Just like that picture.  If I’m making a wall, I don’t need to add this head:

Lego Head

Lego Head

It doesn’t make any sense to add that to a wall, does it?  But if the rule is ‘use every single Lego® block you own no matter what’, then even if you’re making a wall, you have to add that on .  Maybe to the top, it would be good at scaring intruders, or at least making them laugh.

With the Linux® kernel, you don’t have to do that.  You can use modules to build your kernel so it does exactly what you need and nothing more.

It’s hard to find computing hardware that Linux® won’t support.  It runs motherboards, networking connections, webcams, security systems, CDs, DVDs, mice, keyboards, card readers, I could go on and on.  In fact, it might be easier to list things it doesn’t support, but… I really can’t think of anything.  If someone really wants to use Linux® to run a piece of hardware, they’ll either write the kernel module or find someone to write it for them.

You may not use all of the modules in Linux® but when you download the source code for it from https://kernel.org (that’s where the most recent source code is) you do get almost all of the modules along with it.  You can pick and choose which parts you want when you build it, which is something we’ll talk about in the future.  That’s because it’s about how to compile a program from source code, a more advanced topic than this.
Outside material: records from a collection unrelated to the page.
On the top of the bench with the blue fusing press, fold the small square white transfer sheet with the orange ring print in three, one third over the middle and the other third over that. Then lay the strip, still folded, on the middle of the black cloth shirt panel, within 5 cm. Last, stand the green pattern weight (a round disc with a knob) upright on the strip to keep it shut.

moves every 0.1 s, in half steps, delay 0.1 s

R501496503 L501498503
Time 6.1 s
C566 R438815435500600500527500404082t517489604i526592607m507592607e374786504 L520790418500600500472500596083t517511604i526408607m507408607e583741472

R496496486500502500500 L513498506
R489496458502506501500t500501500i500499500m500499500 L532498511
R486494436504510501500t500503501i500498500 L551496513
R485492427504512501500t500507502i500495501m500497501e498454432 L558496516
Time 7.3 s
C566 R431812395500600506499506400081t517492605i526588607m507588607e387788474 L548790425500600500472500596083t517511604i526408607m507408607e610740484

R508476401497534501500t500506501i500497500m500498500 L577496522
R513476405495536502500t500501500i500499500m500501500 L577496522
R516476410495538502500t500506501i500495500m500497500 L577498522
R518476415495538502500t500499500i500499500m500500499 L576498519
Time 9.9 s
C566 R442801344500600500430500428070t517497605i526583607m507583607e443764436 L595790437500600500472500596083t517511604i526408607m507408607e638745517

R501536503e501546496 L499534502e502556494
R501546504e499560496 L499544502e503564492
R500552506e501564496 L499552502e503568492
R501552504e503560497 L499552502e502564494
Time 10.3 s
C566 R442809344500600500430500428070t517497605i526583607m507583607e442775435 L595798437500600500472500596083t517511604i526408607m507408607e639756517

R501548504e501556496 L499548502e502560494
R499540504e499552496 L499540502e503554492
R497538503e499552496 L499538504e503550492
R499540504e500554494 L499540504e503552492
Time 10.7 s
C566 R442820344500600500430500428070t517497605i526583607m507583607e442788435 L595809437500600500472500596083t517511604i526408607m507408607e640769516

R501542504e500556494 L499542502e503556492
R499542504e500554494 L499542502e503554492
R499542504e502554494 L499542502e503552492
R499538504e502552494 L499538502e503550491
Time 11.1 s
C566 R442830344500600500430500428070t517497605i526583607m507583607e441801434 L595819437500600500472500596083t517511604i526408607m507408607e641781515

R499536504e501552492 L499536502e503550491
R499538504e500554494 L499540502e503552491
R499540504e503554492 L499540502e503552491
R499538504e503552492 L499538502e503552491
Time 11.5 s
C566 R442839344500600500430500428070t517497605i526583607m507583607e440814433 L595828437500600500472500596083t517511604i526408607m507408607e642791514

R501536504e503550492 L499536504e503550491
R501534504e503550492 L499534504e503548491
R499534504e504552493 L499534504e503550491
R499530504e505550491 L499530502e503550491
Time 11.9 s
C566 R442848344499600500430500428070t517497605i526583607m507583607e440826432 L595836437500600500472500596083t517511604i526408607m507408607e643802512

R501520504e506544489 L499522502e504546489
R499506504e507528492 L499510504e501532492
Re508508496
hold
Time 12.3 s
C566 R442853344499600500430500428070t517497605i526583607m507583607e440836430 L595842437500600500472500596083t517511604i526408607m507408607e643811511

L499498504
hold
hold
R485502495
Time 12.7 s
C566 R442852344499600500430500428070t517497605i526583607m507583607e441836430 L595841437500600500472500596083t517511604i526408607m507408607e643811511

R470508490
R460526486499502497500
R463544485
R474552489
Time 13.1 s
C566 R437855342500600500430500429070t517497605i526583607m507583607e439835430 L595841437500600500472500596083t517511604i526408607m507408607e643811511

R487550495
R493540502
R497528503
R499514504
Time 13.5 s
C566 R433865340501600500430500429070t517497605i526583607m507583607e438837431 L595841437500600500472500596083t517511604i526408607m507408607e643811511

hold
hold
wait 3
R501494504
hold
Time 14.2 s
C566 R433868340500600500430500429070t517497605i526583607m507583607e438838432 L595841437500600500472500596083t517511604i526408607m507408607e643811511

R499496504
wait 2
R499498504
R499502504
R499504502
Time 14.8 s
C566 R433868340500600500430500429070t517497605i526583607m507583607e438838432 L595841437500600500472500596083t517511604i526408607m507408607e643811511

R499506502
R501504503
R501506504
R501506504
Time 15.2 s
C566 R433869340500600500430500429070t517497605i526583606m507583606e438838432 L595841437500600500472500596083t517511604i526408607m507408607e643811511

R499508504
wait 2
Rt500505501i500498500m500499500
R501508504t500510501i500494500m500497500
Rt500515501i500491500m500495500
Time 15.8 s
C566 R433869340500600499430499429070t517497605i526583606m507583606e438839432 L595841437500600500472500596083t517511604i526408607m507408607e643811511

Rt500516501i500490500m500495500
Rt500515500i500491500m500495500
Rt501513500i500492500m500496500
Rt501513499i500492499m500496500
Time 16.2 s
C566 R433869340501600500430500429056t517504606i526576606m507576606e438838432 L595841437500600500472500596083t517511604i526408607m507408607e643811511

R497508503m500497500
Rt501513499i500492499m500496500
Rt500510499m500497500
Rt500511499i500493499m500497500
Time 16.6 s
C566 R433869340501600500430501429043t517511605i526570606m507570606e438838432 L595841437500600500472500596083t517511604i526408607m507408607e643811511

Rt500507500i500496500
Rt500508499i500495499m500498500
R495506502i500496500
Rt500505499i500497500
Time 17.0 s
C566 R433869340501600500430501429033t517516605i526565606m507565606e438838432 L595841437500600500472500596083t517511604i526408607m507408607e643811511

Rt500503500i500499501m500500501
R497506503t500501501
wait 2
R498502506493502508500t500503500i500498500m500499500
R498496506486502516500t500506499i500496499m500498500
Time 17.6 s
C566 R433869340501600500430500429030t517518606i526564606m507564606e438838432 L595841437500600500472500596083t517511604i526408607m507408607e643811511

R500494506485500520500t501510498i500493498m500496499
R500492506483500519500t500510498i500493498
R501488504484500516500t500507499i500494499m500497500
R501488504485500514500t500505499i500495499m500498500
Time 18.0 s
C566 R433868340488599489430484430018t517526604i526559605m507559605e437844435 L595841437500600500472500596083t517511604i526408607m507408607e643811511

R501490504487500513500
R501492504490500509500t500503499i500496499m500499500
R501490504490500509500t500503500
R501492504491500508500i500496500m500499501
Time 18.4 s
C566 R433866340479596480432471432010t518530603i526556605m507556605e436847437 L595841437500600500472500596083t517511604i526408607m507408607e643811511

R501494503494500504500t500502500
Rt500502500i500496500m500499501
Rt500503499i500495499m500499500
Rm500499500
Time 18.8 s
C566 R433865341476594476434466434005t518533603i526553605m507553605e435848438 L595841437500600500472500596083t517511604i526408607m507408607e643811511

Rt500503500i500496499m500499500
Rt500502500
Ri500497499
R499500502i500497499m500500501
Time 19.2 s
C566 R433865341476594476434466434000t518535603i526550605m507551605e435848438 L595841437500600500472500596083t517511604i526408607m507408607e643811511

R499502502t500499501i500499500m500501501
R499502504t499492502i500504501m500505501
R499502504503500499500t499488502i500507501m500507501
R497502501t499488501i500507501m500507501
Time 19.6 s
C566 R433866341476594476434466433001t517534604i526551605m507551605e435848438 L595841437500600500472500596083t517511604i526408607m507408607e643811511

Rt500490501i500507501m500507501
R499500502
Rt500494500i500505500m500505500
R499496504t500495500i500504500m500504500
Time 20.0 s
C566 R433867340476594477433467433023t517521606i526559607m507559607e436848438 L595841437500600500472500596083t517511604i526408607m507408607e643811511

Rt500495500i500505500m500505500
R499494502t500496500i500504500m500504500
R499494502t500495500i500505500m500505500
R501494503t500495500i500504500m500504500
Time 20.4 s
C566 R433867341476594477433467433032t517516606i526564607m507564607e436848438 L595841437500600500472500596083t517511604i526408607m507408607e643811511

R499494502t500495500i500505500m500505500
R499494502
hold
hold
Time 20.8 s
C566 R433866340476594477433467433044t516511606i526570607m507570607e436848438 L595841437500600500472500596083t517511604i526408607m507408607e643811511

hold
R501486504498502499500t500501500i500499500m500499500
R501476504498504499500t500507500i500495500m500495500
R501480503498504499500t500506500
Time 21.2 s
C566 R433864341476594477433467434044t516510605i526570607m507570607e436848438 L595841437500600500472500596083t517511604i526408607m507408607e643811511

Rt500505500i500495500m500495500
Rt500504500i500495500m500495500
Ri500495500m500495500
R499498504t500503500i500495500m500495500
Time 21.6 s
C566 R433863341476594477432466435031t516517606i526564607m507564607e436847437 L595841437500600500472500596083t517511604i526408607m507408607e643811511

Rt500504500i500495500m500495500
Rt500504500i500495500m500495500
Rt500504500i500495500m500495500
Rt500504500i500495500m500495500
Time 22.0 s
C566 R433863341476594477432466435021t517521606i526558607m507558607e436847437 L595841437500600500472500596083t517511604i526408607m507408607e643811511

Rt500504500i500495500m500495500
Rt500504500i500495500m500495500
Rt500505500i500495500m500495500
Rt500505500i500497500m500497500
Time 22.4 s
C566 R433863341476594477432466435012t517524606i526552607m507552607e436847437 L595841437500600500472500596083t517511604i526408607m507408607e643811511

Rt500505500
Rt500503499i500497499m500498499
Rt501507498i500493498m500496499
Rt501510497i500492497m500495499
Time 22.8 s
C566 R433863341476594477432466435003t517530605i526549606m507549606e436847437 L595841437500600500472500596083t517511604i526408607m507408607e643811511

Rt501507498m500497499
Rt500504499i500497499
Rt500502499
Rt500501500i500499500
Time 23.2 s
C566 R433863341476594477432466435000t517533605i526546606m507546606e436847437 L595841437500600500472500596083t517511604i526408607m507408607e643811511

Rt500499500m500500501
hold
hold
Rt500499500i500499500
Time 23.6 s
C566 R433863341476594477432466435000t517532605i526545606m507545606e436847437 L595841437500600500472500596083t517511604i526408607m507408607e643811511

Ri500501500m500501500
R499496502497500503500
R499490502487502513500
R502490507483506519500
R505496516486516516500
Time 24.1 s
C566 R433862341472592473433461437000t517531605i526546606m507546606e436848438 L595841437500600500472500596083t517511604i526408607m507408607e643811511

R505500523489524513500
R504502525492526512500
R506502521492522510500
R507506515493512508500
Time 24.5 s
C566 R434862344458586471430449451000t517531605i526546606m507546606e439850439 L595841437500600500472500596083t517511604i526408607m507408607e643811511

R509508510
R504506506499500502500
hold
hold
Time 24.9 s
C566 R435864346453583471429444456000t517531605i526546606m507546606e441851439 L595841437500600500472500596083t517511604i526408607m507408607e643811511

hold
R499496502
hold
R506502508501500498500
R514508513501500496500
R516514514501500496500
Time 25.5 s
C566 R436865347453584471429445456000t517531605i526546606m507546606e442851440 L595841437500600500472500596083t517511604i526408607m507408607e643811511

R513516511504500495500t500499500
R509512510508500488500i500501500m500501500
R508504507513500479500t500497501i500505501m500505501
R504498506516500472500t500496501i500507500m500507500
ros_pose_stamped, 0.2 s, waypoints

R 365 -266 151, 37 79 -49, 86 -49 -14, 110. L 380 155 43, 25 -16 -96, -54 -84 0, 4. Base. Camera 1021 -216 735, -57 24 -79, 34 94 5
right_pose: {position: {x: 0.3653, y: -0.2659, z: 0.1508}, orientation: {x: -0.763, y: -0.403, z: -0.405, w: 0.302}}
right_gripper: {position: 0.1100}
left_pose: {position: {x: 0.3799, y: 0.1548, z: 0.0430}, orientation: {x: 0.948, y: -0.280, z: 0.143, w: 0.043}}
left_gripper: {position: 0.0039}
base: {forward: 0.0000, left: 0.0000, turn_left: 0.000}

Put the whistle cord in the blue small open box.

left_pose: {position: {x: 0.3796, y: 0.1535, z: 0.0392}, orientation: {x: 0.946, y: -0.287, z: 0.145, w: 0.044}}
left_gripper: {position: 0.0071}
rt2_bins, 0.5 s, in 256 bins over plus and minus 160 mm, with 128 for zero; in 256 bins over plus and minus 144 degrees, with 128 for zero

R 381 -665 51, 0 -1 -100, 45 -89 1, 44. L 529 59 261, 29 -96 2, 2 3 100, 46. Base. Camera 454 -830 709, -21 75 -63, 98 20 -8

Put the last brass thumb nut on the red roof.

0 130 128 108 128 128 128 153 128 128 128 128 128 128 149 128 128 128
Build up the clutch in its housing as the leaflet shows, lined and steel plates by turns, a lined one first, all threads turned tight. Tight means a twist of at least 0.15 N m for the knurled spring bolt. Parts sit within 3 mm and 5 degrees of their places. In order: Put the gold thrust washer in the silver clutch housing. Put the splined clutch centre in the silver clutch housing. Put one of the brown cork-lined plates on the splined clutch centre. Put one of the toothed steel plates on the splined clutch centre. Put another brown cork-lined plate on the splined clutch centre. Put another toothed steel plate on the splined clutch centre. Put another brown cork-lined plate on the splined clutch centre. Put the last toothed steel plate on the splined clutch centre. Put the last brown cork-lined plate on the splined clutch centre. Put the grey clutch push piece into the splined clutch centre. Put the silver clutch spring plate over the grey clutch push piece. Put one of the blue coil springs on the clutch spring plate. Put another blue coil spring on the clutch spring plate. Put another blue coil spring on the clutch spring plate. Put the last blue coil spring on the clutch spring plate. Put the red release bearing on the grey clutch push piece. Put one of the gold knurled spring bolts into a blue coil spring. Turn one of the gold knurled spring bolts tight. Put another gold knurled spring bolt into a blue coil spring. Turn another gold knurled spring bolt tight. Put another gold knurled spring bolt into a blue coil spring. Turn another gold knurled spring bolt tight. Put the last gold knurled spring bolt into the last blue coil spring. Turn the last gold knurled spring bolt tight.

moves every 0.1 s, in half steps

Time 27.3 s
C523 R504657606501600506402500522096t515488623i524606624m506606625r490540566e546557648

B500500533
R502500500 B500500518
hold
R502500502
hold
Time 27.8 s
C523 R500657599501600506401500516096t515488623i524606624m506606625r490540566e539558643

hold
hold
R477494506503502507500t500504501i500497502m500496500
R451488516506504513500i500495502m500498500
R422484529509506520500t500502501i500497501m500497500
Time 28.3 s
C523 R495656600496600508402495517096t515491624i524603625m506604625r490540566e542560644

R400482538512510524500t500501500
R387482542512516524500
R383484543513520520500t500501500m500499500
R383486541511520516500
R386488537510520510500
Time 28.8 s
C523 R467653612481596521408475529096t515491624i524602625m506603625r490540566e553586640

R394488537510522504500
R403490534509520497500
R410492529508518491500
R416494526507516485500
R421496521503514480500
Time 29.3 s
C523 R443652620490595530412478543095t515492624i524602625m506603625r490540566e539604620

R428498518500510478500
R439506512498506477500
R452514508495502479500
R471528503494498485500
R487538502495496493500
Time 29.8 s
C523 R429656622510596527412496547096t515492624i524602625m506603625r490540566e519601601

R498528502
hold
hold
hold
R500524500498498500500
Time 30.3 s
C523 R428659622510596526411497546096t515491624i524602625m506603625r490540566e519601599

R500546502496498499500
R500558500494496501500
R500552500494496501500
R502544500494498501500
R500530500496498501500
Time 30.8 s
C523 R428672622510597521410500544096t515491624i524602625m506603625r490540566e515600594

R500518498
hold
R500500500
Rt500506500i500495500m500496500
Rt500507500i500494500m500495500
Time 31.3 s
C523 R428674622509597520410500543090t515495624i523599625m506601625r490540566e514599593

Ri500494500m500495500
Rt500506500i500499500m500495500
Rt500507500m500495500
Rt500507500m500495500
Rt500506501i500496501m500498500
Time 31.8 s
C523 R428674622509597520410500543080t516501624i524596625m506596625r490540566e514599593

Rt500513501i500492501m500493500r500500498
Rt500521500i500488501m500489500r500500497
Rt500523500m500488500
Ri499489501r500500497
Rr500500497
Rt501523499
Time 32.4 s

I said ‘almost all’ because sometimes hardware manufacturers offer the modules separately.  It depends on the manufacturer and the people that maintain the kernel source code.

Kernel of the Matter

We’ve talked about how your computer gets places on the Internet.  Now let’s talk about how your computer, well, works!  How does Linux® do its thing, aside from  typing commands at the command line?  It’s called the kernel and it’s the core (or kernel) of the operation of your system.

So it’s not like the kernel of your popcorn, it’s more like the thing in the middle.  Like Nick Fury.  He’s always in the middle of the Avengers keeping things going.  Or making things go.  He’s always up to something.

Nick Fury

Nick Fury

He showed up with that helicarrier at the end of The Age of Ultron, didn’t he? He made that happen and got the Avengers (and the towns people) from the flying in the sky town (something I never want to see) and on to safety.

That’s what the kernel does.  It’s in between the hardware and the software.  Like this picture:

What the Kernel Does

What the Kernel Does

Linus Torvalds made the first Linux® kernel in 1991 for his own system. These days it runs on all sorts of things, but back then, he just wanted something for his own computer.

So how does it control your hardware?  It uses things called device drivers.  It lets you type on your keyboard and have it show up on a screen, or print to a printer, or read a CD, or read a USB, or… you get the idea.  It’s really flexible.

The kernel is also  modular.  That means that it isn’t one huge thing that keeps things going, but it’s made up of lots of little systems that put it all together and make it go.

It’s kind of like a Death Star built from Legos.  It needs all the parts together to make it a Death Star, but you can leave pieces off and still mostly have a Death Star.  You can add pieces to it and it’ll be a Death Star with more abilities.  Like if someone added an ice cream maker to the Death Star.  Or a spa for the emperor.  It’s still the Death Star and still acts like it, it’s just more!